For years, Rohingya have become refugees and been forced to seek refuge by boarding boats and heading south, usually bound for Malaysia, a country officially sympathetic to their cause.

But most of the boats are organised by smugglers during the months between November and March, usually for exorbitant fees amid false promises. Often the boats are intercepted by the Royal Thai Navy patrolling the northern Andaman Sea where the refugees are rescued and processed before being returned to Myanmar.

Others end up landing on Thai shores in the north and trafficked through the Kingdom by smugglers who promise them safe passage to the Malaysian border but usually extort large sums of money from them, sometimes incarcerating the Rohingya in camps where they fall prey to other human trafficking gangs.

At this stage authorities are unsure if the current vessel intercepted by authorities started its voyage in Myanmar or Bangladesh.
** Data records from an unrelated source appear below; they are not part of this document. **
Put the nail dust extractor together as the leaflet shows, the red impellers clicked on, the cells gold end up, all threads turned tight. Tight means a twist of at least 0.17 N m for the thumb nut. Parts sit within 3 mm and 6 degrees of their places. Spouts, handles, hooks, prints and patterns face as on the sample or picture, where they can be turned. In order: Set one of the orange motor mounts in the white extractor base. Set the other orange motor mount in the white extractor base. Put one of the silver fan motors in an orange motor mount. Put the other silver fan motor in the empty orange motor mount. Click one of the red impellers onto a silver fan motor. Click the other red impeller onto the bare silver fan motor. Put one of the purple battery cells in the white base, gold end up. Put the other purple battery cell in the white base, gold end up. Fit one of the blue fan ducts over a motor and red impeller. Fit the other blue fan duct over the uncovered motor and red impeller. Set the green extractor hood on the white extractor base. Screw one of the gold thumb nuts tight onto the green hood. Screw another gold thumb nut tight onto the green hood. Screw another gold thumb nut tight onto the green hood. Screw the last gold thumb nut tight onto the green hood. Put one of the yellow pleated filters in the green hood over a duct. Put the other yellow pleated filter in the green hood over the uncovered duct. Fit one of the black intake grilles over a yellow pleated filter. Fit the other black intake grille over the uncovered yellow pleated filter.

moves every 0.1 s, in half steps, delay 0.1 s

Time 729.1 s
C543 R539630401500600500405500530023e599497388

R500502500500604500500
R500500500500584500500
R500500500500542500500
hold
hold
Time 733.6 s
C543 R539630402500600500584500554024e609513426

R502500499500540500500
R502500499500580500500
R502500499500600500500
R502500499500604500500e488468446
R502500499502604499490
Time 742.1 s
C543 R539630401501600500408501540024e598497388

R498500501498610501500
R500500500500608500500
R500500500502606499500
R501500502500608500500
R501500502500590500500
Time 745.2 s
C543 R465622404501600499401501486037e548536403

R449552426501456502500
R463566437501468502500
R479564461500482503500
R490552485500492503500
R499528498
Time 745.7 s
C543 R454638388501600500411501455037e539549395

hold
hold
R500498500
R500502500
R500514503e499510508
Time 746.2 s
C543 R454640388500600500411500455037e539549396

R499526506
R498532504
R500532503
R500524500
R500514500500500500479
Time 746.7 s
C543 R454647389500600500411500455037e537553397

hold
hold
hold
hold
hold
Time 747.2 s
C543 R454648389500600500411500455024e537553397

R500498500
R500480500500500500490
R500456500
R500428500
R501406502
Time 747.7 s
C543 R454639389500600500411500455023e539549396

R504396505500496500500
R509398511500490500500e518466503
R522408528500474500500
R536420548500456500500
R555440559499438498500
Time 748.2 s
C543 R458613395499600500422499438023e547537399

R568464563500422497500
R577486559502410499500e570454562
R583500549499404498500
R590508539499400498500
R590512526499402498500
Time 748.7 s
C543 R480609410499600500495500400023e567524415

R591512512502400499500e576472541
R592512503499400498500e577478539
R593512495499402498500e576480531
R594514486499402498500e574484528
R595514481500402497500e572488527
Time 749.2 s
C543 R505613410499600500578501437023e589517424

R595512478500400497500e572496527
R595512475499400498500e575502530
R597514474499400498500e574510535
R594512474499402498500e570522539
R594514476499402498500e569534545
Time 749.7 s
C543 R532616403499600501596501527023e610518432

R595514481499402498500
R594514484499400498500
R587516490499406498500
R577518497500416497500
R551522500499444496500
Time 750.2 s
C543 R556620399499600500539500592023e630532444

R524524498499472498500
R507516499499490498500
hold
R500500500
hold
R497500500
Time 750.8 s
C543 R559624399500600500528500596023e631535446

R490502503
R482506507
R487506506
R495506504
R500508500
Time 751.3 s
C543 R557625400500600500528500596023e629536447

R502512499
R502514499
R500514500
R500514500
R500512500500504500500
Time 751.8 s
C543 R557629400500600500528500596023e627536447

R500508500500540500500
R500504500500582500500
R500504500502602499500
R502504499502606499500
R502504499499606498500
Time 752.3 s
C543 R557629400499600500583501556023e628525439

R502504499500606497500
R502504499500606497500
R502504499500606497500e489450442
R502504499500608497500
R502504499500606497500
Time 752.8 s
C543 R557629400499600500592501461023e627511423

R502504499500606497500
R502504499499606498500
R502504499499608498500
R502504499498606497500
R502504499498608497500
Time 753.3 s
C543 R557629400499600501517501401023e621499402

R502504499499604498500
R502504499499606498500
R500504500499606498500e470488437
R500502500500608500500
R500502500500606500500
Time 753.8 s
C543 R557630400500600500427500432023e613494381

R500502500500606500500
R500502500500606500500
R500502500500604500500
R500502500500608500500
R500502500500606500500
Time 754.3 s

A Bangladeshi coast guard official Saiful Islam told Reuters they were unaware of any boats leaving the camps on the Burmese/Bangladesh border for Myanmar.

“If we had such information, we would have stopped them,” he told Reuters.

Rohingya Boatpeople caught by Burmese authorities are often arrested and charged with ‘travelling illegally’. Hundreds have been imprisoned in jails and youth detention centres across the country.